Cal Clemens

No. 33
- Position: Blocking back

Personal information
- Born: July 1911 Omaha, Nebraska, or Oklahoma City, Oklahoma, U.S.
- Died: October 21, 1965 (aged 54) Los Angeles, California, U.S.
- Listed height: 6 ft 1 in (1.85 m)
- Listed weight: 195 lb (88 kg)

Career information
- High school: Central (Oklahoma City)
- College: USC (1931–1934)

Career history
- Los Angeles Maroons (1935); Green Bay Packers (1936); Los Angeles Bulldogs (1937);

Awards and highlights
- NFL champion (1936); National champion (1932); Second-team All-PCC (1934);
- Stats at Pro Football Reference

= Cal Clemens =

American football player (1911–1965)

Charles Calvin Clemens Jr. (July 1911 – October 21, 1965) was an American professional football player who was a blocking back. He played college football for the USC Trojans, earning All-Pacific Coast Conference (PCC) honors as a senior in 1934. After college, he played professionally with the Los Angeles Maroons in 1935, before joining the Green Bay Packers of the National Football League (NFL) in 1936. He won the NFL Championship with the Packers and concluded his career in 1937 with the Los Angeles Bulldogs.

==Early life==
According to Pro Football Reference and Pro Football Archives, Clemens was born in July 1911 (July 6 or 26), in either Omaha, Nebraska, or Oklahoma City, Oklahoma. His father worked in the hotel business and the family moved several times as Clemens grew up. While living in Kansas, Clemens received a job working for a coal company, near a high school. After finishing his work, he watched the football team at the high school practice, which was how he started his career in the sport. After attending the high school for a year, his family moved to Oklahoma City. There, he attended Central High School and competed in football basketball, track and field and swimming.
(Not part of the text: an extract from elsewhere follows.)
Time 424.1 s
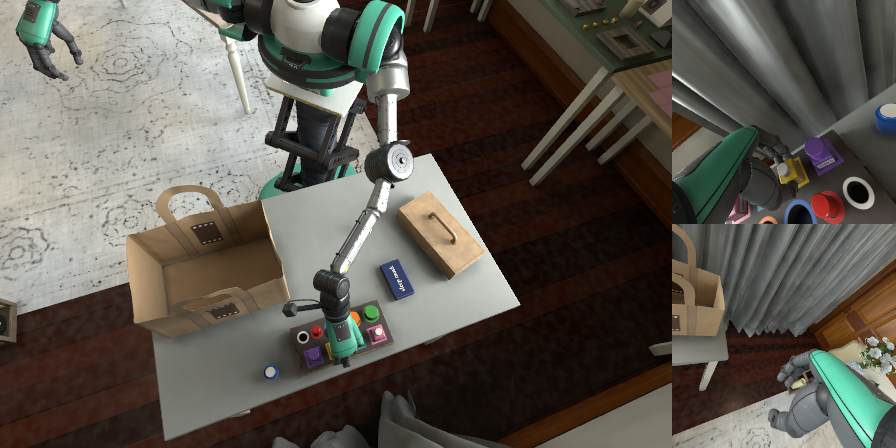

In football, he played as a two-way back and was one of Central's top players, while in swimming he broke a 40-year city record in the 40-yard freestyle event. His parents moved to Los Angeles at the start of Clemens's senior year but thought that he "was doing so well that he might as well finish his schooling at Oklahoma City". After graduating from high school, he moved to Los Angeles.

==College career==
Clemens enrolled at the University of Southern California (USC) in 1931. He played for the freshman football team that year and the Los Angeles Evening Post-Record noted that he "kicked, caught passes and played defensive football that must have made Trojan followers wish there were no such thing as a freshman rule (Note: Referring to the rule at the time that freshmen were not eligible to play on the varsity team.)". He served as captain of the freshman team. He then made the varsity team in 1932 and became the replacement for Erny Pinckert at right halfback. He was also used as a kicker. Similar to Pinckert, he was mainly used as a blocker. He contributed to the 1932 USC Trojans team which compiled an undefeated record of 10–0 and won the national championship. He remained a starter in 1933 as USC compiled a record of 10–1–1 with another national championship. That year, he was the "star" in USC's 19–0 win against Notre Dame and recorded an interception. Clemens returned in 1934 and played "consistently good ball in every appearance". After the season, he was invited to the East–West Shrine Game and was named the MVP for the West, which defeated the East by a score of 19–13. He was also selected All-PCC for the 1934 season.

==Professional career==
Clemens signed with the Los Angeles Maroons of the American Legion League in 1935. He appeared in four games, all as a starter, for the Maroons, including one game where he threw for two touchdowns and scored another two himself. He was selected to the American Legion All-Star team that played against the Detroit Lions of the NFL after the season. In August 1936, he signed to play for the Green Bay Packers. He appeared in nine games, three as a starter, for the Packers as a blocking back. After a game against the Boston Redskins, the Green Bay Press-Gazette reported that Clemens "broke up half a dozen forward passes and tackled like a sledge hammer". He helped the Packers win the 1936 NFL Championship Game. He played with the Los Angeles Bulldogs of the American Football League (AFL) in 1936, playing in four games and scoring a touchdown as the team won the league title with a record of 9–0.

==Later life and death==
After his playing career, Clemens served as a high-ranking official for the Shriners. He also worked as an assistant coach for the Loyola Marymount Lions and worked at a defense plant. With his wife, Susan, Clemens had two daughters. He was sick with cancer in his last years and died on October 21, 1965, at the age of 54.